İki saattir evin içinde deli danalar gibi dönen Ali'yi sakinleştirmek için uğraşıyordu.İlk haberi ona verdiğinde Alev'e gidip onu öldüreceğim diye tutturmuş, Özcan onu zorla eve sokup kapıyı kilitlemiş bir yere gitmemesi için başında duruyordu.Yoksa biliyordu ki Ali durmayacaktı.

"Nasıl olur Özcan, nasıl sevgilisi olur Allah'ım kafayı yiyeceğim sen yardım et Yarabbim."

"Ali oğlum sakin ol.Değmez ulan o kız için değmez kendini üzmeye."

"Seviyorum Özcan, biliyorum değmeyeceğini."eliyle kafasına vurup "Burası siktiret diyor."sonra aynı eliyle kalbine vurarak "Ama burası ona uymuyor oğlum.İllede Alev diyor, bırakma onu sen ona aşıksın diyor."dedi ve koltuğa kendini attı.

"O zaman git söyle, dikil karşısına seni seviyorum de kurtul Ali."

"Kabul etmez.Biliyorum.Birde sevgilisi varmış ulan çıldıracağım.Özcan ben onunla ciddi bir şeyler düşünmüyorum zaten.Olmayacağını herkesten iyi ben biliyorum o kız bana gelmez, ben ne kadar değişmiş olsamda gelmeyecek.Beni bu hale getirenlerin başrolünde o var.Ben..ben onu asla affetmeyeceğim.Benim için Alev evimin karısı olsun değil zaten, ama kaldıramıyorum oğlum, çok acı veriyor lan yemin ederim böyle boktan bir acı yok."

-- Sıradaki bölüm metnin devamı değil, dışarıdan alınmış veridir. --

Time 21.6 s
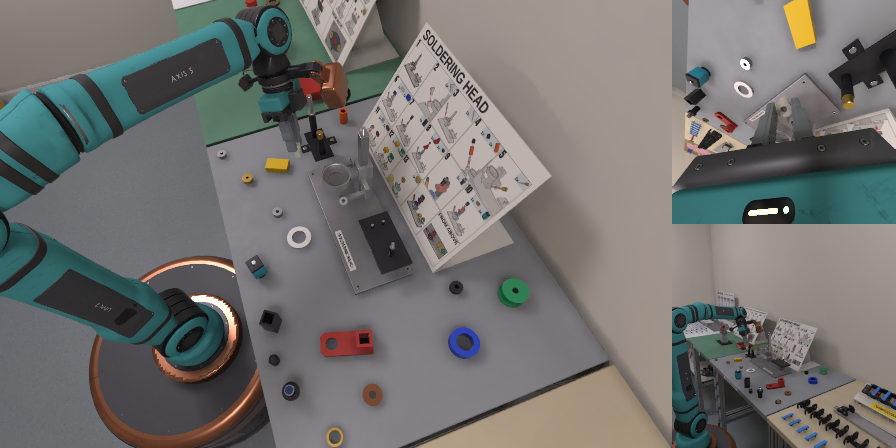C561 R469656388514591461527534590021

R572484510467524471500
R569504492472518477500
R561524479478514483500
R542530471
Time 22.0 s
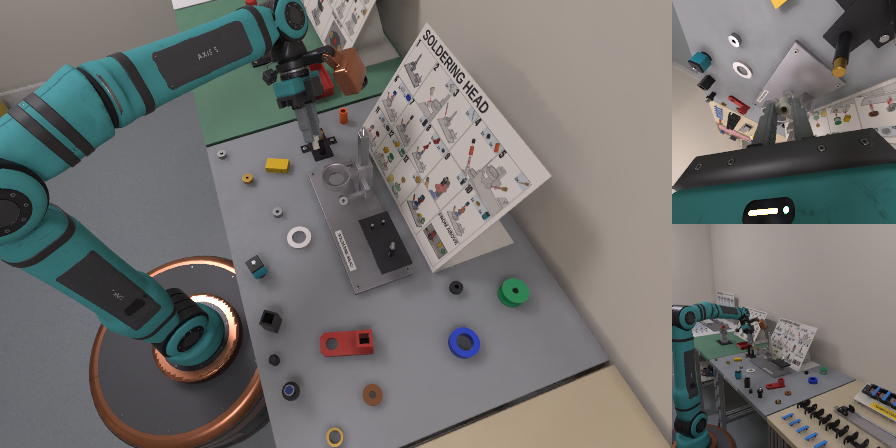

"O zaman ne diye karışacaksın kıza?"

"Bilmiyorum, ama ben onu bu kadar severken onun bir başkasında gözü olduğunu bilmek, ben her gece onun hayalini kurarken, onun başkalarının hayalini kurduğunu bilmek canımı yakıyor Özcan.Ben onu hayalimde canlandırırken saçlarına dokunduğumu hayal bile edemiyorum ama onun bana kötü gözlerle bakmasını dahası kalbinin bir başkası için çarpması nedir lan.Allah kahretsin beni bu duruma düşürdüğü için işte, Alev'i asla ama asla affetmeyeceğim "dedi ve hızla yerinden kalkıp odasına girdi.Kapının çarpılmasıyla irkilen Özcan arkasından,

"Kapı lan o kapı."diye söylendi.Allah biliyordu ya dostunu böyle görmek onu perişan ediyordu.Ama elbet geçecekti neler yaşamamıştı bu çocuk zamanla geçecekti...

...

"Güzel olmuş muyum anne?"

Melek aynanın karşısında giydiği siyah kadife elbisenin yakışıp yakışmadığına bakıyordu.En iyisi olarak bunda karar kılmıştı.Vücudunu saran, ince belini ve kalçalarını çevrelemiş  diz kapaklarında biten siyah elbisesini beğenmişti.Fazla abartıya gerek yoktu.Uzun siyah saçlarını aralarda maşa yaparak dalgalandırmış makyaj olarak ise sadece koyu kırmızı bir ruj sürmüştü.Cildi pürüssüzdü ve fazla makyaj göz zevkini bozardı.Kırmızı ince topuklu onu daha çok sexsi yapacak ayakkabılarınıda giydi ve hazırdı.

Annesi yaşlı gözlerle kızına baktı.Evlilik yaşı gelmiş geçiyordu kızının.Biliyordu buna sebep kendisiydi ve en  çokta bu üzüyordu onu.Melek annesini bırakmak istemediği için gelenlere olumsuz cevap vermişti.Tabi bir diğer etken ise Ali'ydi.İçinde o kadar büyük bir heyecan vardı ki bunu tarif edemiyordu.Ali ile birlikte düğüne gideceklerdi, bu onun için imkansız bir şeydi fakat gerçekti işte gidiyordu.

"Melek kızım çok güzel oldun." Annesinin beğenmesi onu çok sevindirmişti.Kocaman gülümseyerek yanaklarını elleriyle sıktırdı.Çok düşkündü annesine.Annesi Melehat hanım, Ali'nin Melek'i götürmek istemesine çok sevinmişti, Ali'yi severdi.Yeğeni Murat evleniyordu ve kimse gitmese çok ayıp olurdu.Melek güvenli ellerde oldugu için endişe etmiyordu.

Melek,  Ali ile iki saat kadar  önce konuşmuş Ali ona saat yedi gibi gelip alacağını söylemişti ve saat neredeyse yedi buçuğa geliyordu.El çantasına gerekli malzemeleri koyduktan sonra oturup Ali'yi beklemeye koyuldu.Beş dakikadır oturuyordu,  o sırada elindeki telefon çalmaya başladı.Arayan Ali'ydi.Hızla ayağa kalktı, telefonu meşgule vermişti.Eliyle saçlarını düzeltti hızla, aynada sonkez kendine baktı ve annesine çıktığını söyleyip dış kapıya adımladı.